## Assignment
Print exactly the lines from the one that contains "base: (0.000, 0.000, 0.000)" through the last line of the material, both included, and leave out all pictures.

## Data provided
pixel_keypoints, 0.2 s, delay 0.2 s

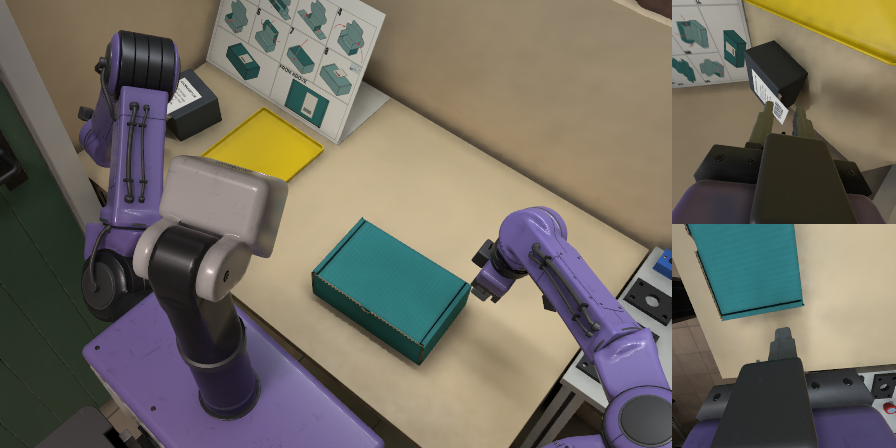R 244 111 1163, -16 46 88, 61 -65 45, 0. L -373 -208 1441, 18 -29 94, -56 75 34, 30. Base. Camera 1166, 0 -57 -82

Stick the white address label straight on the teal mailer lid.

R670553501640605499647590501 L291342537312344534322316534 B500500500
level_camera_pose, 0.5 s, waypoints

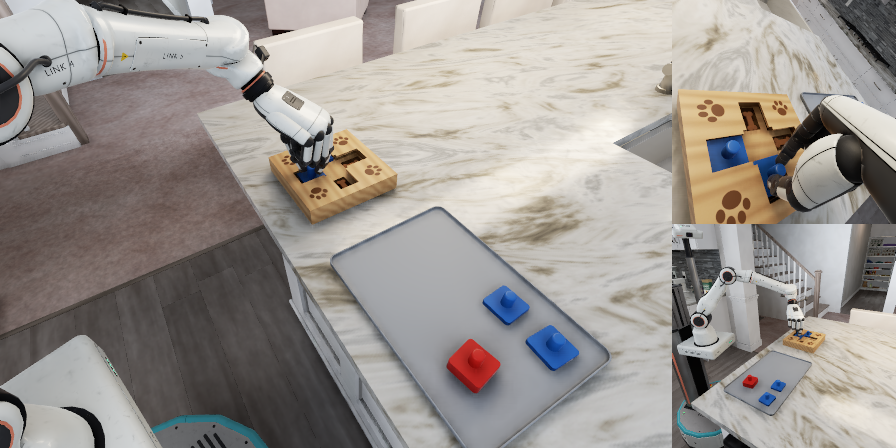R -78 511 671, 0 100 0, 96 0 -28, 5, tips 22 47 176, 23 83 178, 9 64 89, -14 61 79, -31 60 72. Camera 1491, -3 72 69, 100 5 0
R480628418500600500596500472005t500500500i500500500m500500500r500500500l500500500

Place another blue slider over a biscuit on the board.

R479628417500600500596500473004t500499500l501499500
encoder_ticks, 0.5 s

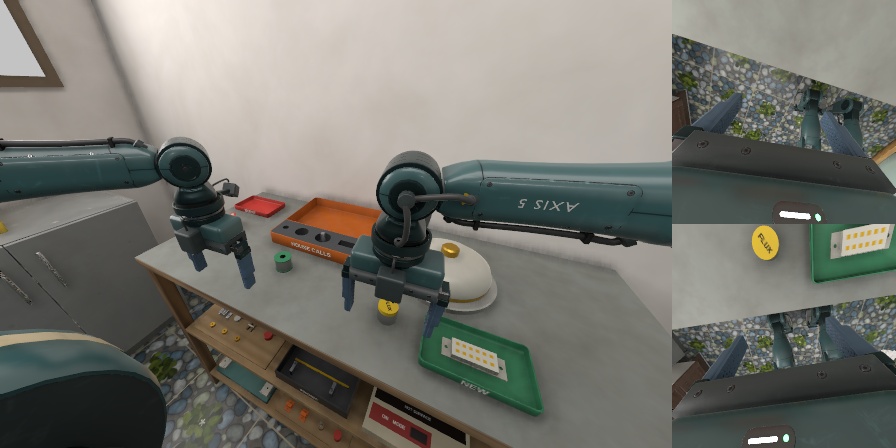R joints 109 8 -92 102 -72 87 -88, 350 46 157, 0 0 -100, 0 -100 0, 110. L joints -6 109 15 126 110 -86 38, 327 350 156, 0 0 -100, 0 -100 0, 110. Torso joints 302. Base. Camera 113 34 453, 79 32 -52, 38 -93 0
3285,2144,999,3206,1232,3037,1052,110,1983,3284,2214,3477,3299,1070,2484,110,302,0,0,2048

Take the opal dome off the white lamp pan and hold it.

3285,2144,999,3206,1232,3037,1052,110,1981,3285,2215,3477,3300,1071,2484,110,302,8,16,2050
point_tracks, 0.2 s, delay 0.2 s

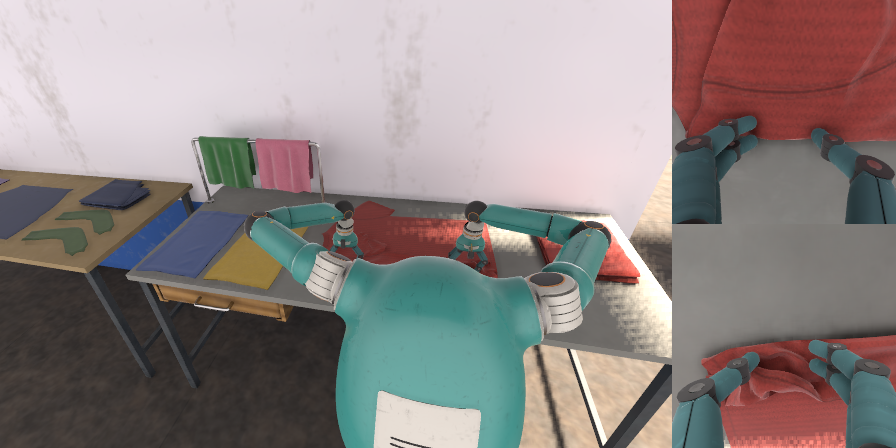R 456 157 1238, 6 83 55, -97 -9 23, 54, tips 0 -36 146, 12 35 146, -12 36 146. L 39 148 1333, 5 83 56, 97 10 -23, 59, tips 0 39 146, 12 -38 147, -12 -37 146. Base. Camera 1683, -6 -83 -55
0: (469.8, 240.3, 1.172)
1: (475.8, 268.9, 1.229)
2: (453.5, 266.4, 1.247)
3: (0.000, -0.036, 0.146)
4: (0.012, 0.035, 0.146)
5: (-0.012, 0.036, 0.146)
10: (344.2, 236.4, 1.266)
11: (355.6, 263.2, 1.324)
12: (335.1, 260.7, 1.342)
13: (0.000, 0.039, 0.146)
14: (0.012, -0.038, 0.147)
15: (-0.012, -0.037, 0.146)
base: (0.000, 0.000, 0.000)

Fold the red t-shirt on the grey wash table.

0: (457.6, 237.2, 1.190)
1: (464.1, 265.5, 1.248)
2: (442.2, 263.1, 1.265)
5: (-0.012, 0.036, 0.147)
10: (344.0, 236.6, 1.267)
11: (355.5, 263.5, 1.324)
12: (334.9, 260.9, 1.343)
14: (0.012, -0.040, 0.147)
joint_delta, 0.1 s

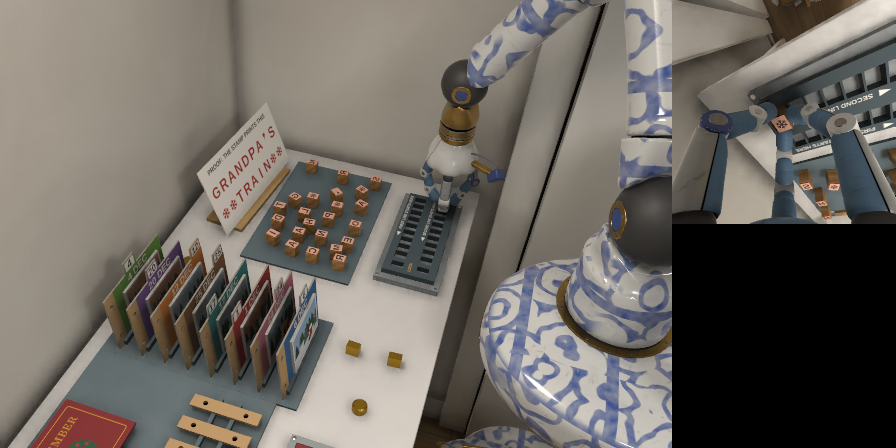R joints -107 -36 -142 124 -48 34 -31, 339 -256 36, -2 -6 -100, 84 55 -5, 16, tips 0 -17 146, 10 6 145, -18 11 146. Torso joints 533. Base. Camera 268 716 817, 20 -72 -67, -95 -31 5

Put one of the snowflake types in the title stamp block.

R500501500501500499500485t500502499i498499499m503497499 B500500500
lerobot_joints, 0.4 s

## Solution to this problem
base: (0.000, 0.000, 0.000)

Fold the red t-shirt on the grey wash table.

0: (457.6, 237.2, 1.190)
1: (464.1, 265.5, 1.248)
2: (442.2, 263.1, 1.265)
5: (-0.012, 0.036, 0.147)
10: (344.0, 236.6, 1.267)
11: (355.5, 263.5, 1.324)
12: (334.9, 260.9, 1.343)
14: (0.012, -0.040, 0.147)
joint_delta, 0.1 s

R joints -107 -36 -142 124 -48 34 -31, 339 -256 36, -2 -6 -100, 84 55 -5, 16, tips 0 -17 146, 10 6 145, -18 11 146. Torso joints 533. Base. Camera 268 716 817, 20 -72 -67, -95 -31 5

Put one of the snowflake types in the title stamp block.

R500501500501500499500485t500502499i498499499m503497499 B500500500
lerobot_joints, 0.4 s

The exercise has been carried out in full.